Él, mi amigo Hernando, es el perfecto ejemplo para describir la extrema pobreza que arropa a los millones de campesinos en Colombia. Una realidad tan compleja y dramática, que además de obligar a vivir a las familias campesinas, con algo cercano a medio salario mínimo mensual, también las castiga con un cumulo de necesidades básicas insatisfechas, que van desde la falta de una vivienda digna o el acceso al agua potable, hasta la imposibilidad de brindar educación básica a sus hijos, ni mucho menos aspirar a que algún día pisen las aulas de la educación superior; por nombrar apenas algunas penurias. 

Pero, paradójicamente, este gobierno que asegura izar las banderas de la inclusión social y la “prosperidad para todos”, parece ciego ante la situación de los millones de campesinos como Hernando, que ya cansados e indignados por el injusto trato que este país les ha dado, cada día se muestran mas dispuestos a exigir sus derechos y reclamar posibilidades de desarrollo. El rancho está ardiendo, el Catatumbo está más vigoroso que nunca, los cafeteros se sostienen en su postura de ir a paro el próximo mes, los mineros anunciaron el cese de actividades en forma indefinida, y otros sectores seguramente se organizaran para salir a protestar. 

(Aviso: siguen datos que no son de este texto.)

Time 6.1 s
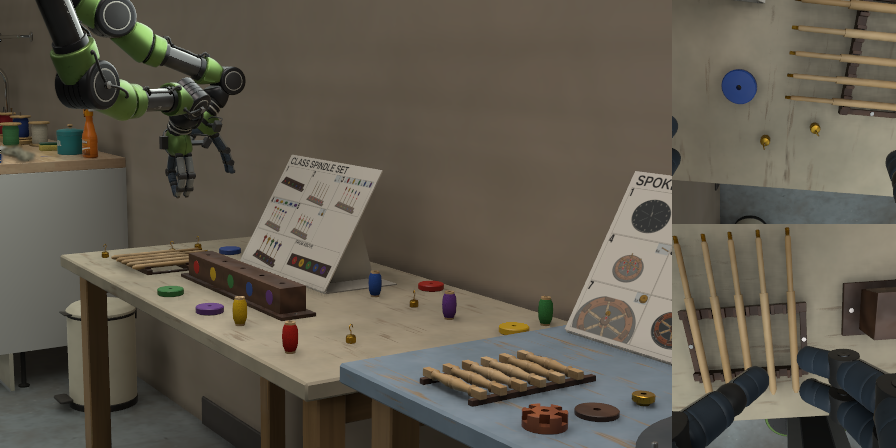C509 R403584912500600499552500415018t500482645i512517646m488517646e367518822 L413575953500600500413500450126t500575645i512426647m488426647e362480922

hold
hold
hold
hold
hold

Mientras tanto, el gobierno de Colombia sigue tratando de convencer al país y al mundo a través de una intensa campaña mediática, de los grandiosos avances de su proceso de paz, y de estar construyendo un país más justo, moderno y competitivo. Pero no se le ve ni la mas mínima intención de impulsar una reforma agraria, ni políticas económicas que permitan reducir la gran brecha entre ricos y pobres, ni mucho menos de meter la mano a los verdaderos ricos de Colombia, dueños de grandes capitales, para que ayuden a pagar el pasivo social que tenemos con los millones de pobres. Sé que no es nada fácil, pero también estoy seguro de que la inequidad en Colombia no se combate a punta de publicidad, ni de soluciones coyunturales; más bien es necesario que el Gobierno y el Congreso de Colombia despierten ante esta realidad, y se le midan a transformar profundamente las políticas económicas que disminuyan, al menos en algo, la abrumadora e injusta desigualdad que existe en nuestro país.